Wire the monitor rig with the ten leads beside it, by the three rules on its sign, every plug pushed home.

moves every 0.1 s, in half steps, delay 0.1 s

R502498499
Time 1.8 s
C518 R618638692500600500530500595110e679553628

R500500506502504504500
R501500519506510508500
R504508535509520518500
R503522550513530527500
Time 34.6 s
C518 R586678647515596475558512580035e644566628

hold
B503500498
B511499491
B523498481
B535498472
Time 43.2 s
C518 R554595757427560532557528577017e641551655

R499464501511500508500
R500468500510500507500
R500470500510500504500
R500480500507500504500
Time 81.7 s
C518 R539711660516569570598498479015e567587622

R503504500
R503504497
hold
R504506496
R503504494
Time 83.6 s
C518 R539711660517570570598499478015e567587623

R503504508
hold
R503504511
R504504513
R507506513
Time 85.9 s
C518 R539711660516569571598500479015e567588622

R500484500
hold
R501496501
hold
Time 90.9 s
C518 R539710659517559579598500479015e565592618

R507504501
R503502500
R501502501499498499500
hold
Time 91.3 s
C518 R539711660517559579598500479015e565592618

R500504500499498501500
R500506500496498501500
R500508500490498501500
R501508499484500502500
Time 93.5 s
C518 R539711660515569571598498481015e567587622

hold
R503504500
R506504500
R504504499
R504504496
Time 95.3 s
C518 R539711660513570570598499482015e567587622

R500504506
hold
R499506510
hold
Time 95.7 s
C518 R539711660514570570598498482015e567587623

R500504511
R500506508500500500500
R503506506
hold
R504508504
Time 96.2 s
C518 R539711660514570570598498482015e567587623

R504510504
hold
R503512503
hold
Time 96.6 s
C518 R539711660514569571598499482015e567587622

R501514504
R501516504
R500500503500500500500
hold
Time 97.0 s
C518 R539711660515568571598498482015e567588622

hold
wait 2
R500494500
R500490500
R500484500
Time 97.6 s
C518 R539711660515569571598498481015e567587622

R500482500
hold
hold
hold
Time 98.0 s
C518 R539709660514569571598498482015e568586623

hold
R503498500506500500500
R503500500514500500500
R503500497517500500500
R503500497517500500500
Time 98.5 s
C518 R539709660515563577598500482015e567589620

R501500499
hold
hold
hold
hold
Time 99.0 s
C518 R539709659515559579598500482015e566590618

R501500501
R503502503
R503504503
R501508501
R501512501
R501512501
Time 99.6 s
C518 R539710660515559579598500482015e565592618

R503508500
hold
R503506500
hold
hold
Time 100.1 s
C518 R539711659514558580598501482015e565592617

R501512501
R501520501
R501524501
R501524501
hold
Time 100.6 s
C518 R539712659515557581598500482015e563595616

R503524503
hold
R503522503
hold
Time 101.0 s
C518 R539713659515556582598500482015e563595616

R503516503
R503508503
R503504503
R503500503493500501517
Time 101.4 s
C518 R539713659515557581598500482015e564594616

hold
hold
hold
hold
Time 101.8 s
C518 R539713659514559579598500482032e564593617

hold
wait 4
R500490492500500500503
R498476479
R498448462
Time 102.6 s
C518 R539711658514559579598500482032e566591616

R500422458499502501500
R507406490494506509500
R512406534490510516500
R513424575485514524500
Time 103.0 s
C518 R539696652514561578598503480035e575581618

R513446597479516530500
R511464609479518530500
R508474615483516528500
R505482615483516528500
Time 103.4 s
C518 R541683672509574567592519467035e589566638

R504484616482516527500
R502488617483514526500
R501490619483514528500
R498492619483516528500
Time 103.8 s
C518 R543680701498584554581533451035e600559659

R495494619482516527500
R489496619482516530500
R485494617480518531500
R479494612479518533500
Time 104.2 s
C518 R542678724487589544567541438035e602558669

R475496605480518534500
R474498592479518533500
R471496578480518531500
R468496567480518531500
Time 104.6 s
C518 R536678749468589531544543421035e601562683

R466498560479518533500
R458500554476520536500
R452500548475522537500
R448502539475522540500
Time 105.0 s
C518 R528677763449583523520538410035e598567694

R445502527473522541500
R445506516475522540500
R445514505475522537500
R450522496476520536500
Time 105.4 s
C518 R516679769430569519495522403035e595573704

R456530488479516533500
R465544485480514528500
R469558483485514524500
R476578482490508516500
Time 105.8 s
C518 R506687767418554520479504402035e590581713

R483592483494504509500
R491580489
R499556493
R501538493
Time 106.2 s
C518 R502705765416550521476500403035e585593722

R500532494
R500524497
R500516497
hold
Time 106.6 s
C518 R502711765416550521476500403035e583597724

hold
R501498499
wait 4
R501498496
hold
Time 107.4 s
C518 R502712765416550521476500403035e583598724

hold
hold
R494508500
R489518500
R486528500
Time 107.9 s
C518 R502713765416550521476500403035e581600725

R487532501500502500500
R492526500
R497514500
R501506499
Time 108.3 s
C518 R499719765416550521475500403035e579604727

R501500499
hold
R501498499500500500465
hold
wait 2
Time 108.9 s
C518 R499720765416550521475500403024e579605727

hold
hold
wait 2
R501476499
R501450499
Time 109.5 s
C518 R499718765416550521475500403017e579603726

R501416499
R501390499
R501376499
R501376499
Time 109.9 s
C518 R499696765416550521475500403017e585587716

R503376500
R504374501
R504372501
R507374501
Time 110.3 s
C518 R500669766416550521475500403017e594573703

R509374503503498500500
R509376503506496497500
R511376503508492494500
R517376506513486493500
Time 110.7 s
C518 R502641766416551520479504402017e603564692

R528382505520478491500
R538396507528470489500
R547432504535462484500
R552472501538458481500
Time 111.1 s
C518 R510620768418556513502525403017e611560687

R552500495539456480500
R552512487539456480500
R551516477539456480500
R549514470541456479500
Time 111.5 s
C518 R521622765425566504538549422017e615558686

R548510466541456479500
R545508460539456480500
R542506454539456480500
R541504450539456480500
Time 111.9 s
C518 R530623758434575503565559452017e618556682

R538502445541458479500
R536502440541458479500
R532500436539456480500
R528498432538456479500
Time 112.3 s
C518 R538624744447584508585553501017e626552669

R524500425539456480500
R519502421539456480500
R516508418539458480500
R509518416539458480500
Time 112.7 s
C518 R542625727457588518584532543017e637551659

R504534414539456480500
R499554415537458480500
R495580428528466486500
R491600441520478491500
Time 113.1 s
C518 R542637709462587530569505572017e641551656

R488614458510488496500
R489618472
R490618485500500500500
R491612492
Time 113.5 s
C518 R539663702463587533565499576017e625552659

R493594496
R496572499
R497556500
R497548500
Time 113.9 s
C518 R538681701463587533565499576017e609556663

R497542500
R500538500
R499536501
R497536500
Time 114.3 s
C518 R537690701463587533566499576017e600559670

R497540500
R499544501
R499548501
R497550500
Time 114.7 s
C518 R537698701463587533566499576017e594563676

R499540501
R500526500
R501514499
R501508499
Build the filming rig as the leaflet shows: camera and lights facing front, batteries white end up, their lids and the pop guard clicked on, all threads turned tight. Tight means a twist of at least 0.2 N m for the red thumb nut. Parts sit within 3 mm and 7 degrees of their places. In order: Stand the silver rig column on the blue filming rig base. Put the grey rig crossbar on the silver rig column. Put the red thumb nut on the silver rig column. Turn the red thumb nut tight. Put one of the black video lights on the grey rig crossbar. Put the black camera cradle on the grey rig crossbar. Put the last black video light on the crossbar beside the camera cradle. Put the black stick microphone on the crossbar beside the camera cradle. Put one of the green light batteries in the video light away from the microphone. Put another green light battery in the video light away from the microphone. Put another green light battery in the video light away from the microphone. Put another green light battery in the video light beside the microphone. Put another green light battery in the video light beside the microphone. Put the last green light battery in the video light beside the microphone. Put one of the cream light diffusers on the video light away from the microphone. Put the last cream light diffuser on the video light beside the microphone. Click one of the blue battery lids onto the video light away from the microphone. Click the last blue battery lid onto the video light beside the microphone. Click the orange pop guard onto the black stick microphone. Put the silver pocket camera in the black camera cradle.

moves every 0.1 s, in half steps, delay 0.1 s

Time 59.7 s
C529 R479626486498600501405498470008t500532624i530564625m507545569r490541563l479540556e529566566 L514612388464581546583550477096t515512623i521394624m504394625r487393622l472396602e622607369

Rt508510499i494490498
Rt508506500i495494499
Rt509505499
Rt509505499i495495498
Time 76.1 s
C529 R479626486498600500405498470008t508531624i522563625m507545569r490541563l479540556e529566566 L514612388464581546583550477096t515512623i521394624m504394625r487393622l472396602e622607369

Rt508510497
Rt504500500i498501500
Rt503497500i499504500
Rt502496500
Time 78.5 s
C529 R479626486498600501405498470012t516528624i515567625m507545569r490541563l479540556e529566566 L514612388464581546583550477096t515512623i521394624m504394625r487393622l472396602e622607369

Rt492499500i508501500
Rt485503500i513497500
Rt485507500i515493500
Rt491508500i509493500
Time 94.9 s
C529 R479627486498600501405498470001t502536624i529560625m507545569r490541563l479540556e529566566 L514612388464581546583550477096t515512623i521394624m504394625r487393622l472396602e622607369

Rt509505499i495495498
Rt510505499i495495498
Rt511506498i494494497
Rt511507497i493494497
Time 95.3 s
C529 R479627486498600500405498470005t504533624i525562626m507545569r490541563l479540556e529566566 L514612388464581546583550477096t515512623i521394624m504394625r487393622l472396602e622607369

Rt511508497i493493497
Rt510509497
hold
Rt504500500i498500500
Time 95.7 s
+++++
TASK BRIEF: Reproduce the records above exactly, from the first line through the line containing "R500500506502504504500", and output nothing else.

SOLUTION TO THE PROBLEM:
Wire the monitor rig with the ten leads beside it, by the three rules on its sign, every plug pushed home.

moves every 0.1 s, in half steps, delay 0.1 s

R502498499
Time 1.8 s
C518 R618638692500600500530500595110e679553628

R500500506502504504500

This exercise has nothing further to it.